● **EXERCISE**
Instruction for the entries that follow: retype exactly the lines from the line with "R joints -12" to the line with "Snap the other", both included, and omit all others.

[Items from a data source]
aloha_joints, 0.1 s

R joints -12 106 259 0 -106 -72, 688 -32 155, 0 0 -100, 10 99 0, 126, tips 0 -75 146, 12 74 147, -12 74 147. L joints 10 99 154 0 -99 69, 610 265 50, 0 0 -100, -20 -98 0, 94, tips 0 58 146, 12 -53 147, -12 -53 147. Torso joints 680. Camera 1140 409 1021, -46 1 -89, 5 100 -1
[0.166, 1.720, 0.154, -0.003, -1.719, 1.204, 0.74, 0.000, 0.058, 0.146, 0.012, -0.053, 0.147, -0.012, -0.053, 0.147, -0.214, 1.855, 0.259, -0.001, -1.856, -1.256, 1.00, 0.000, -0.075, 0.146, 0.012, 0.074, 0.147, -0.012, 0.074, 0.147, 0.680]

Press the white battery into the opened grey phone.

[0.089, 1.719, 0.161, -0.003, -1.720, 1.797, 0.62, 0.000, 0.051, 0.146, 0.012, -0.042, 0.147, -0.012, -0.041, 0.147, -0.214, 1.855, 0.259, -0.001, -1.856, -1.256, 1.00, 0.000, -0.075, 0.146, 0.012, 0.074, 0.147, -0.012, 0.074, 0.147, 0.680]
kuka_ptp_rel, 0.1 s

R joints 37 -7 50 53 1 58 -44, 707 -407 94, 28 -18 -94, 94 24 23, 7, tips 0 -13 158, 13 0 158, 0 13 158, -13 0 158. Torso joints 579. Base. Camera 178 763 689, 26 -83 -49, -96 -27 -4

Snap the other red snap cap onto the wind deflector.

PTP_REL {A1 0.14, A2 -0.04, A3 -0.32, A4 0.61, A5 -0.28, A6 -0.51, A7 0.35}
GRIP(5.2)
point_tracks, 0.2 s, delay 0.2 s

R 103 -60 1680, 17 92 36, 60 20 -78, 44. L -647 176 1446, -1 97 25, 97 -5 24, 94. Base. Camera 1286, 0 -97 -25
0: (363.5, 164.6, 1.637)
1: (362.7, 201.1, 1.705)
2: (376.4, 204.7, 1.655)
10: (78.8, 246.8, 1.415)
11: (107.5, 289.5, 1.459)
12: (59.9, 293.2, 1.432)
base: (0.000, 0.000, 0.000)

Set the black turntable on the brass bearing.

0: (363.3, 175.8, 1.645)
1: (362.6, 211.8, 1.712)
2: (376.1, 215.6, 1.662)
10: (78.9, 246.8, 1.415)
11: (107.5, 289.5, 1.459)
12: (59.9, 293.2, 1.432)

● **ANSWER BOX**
R joints -12 106 259 0 -106 -72, 688 -32 155, 0 0 -100, 10 99 0, 126, tips 0 -75 146, 12 74 147, -12 74 147. L joints 10 99 154 0 -99 69, 610 265 50, 0 0 -100, -20 -98 0, 94, tips 0 58 146, 12 -53 147, -12 -53 147. Torso joints 680. Camera 1140 409 1021, -46 1 -89, 5 100 -1
[0.166, 1.720, 0.154, -0.003, -1.719, 1.204, 0.74, 0.000, 0.058, 0.146, 0.012, -0.053, 0.147, -0.012, -0.053, 0.147, -0.214, 1.855, 0.259, -0.001, -1.856, -1.256, 1.00, 0.000, -0.075, 0.146, 0.012, 0.074, 0.147, -0.012, 0.074, 0.147, 0.680]

Press the white battery into the opened grey phone.

[0.089, 1.719, 0.161, -0.003, -1.720, 1.797, 0.62, 0.000, 0.051, 0.146, 0.012, -0.042, 0.147, -0.012, -0.041, 0.147, -0.214, 1.855, 0.259, -0.001, -1.856, -1.256, 1.00, 0.000, -0.075, 0.146, 0.012, 0.074, 0.147, -0.012, 0.074, 0.147, 0.680]
kuka_ptp_rel, 0.1 s

R joints 37 -7 50 53 1 58 -44, 707 -407 94, 28 -18 -94, 94 24 23, 7, tips 0 -13 158, 13 0 158, 0 13 158, -13 0 158. Torso joints 579. Base. Camera 178 763 689, 26 -83 -49, -96 -27 -4

Snap the other red snap cap onto the wind deflector.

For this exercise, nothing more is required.